In the case of the other composition according to the invention, i.e. the lacquer, an important function as well as a desired aim is the prevention of reinfection or repeated infection. That means that the infected surface must be isolated from the outer world, the flushing out of the active agent from the treated surface must be prevented (this could happen in the normal course of events during the daily cleansing activities).
An even more preferred solution is when the lacquer painted on the treatable surface participates in supplying the active agent (the molecules of the active agent migrate directly into the affected surface from the lacquer itself), through which an adequate and lasting local effect can be obtained. The latter, however, can only be attained if the lacquer composition is capable of releasing the active principle into the protectable area (e.g. fingernail) during a longer period of time in a sustained and reproducible way. To achieve that, several formulation problems had to be solved.

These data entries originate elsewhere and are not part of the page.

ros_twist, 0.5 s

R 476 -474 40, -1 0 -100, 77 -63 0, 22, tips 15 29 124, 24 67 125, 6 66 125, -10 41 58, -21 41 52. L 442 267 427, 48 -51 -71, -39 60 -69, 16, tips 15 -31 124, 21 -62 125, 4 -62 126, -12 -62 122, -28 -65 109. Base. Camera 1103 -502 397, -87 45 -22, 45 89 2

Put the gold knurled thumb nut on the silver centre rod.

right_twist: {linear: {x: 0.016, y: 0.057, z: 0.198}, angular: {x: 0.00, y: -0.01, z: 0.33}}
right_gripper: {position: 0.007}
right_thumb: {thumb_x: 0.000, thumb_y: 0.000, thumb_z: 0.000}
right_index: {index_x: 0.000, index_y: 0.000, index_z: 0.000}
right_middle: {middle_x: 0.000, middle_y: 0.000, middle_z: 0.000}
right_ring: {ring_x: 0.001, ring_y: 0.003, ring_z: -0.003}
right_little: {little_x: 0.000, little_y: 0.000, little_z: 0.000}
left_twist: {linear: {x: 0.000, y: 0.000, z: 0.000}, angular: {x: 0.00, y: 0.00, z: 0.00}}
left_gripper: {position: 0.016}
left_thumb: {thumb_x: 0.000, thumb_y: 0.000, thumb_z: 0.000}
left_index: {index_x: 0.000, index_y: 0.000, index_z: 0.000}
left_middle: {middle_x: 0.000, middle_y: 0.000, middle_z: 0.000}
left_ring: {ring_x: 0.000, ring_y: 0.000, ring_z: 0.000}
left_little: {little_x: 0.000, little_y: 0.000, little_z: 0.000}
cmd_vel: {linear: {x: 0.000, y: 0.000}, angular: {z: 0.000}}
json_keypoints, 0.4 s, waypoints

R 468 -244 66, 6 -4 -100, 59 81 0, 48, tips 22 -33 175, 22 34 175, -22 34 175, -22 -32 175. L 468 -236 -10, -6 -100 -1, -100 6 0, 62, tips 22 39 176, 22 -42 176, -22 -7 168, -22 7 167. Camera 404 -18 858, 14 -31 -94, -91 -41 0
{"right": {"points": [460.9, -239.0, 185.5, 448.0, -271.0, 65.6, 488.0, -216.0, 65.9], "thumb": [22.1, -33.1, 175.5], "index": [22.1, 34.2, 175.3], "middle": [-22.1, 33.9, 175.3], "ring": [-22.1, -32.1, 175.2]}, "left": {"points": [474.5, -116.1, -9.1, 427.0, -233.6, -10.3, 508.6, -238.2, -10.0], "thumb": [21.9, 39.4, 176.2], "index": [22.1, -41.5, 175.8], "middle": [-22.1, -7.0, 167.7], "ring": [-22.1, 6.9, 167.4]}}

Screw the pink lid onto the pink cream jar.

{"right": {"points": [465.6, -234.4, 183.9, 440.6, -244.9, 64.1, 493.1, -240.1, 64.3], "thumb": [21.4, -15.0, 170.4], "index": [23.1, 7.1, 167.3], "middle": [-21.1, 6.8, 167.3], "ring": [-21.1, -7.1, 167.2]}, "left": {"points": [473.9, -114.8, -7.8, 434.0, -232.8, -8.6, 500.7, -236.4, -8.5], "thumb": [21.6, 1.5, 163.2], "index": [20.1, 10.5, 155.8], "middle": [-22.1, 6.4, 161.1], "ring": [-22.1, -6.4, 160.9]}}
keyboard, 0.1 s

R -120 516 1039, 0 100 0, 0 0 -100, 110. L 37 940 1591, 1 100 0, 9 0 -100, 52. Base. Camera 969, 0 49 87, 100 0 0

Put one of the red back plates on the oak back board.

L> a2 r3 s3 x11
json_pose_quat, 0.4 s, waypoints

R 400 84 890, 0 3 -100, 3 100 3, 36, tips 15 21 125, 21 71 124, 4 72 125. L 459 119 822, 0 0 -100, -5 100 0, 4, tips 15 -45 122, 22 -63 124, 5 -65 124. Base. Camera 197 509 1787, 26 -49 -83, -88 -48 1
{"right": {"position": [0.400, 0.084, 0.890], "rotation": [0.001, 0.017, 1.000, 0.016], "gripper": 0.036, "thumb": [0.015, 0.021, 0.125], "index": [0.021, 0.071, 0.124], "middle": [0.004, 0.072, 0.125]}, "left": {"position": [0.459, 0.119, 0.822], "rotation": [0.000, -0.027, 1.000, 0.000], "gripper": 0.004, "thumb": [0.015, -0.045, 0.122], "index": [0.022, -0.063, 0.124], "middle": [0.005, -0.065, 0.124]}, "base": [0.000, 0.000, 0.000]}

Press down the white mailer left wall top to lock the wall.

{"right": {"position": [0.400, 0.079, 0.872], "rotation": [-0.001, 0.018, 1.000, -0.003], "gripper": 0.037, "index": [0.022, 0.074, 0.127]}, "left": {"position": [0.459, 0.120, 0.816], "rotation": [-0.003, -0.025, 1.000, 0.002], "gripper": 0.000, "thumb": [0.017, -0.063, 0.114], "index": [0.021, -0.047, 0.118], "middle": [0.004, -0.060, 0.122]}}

The first task was to choose a film-forming substance that suitable adheres to the surface. Despite several trials, no satisfactory adhesion was achieved with the usual film-forming materials. In connection with the polyamide-base film-forming substances it was found surprisingly that they together with a colophony softener adhered better.
As with the paint so with the lacquer, dimethylsulphoxide (DMSO) is used as a less-volatile solvent for itraconazole and as a vehicle of penetration of it into the horny surfaces. The advantages of DMSO are that it is proven to be non-toxic, it is a good solvent for itraconazole and can satisfactorily penetrate into the skin and the horny plates. In the case of the lacquer, this latter is an important characteristic because the side of the solidified lacquer layer facing the horny plate changes into a porous matrix which helps the release of the active agent stored in the lacquer film and the penetration of it into the target areas enabling by it the desired supplement of the active agent. One of the problems with DMSO as used in the lacquer is that an increase in the DMSO concentration spoils the adhesive quality of the lacquer film. The cause of this is thought to possibly be that, under the quickly solidifying lacquer film, the DMSO - not being able to evaporate - forms a separate film and the layer of lacquer - floating on a liquid film - gets easily detached. This actually observed phenomenon must, if possible, be counteracted by carefully choosing the quality and amount of the other components, while the percentage of DMSO should be kept as low as possible.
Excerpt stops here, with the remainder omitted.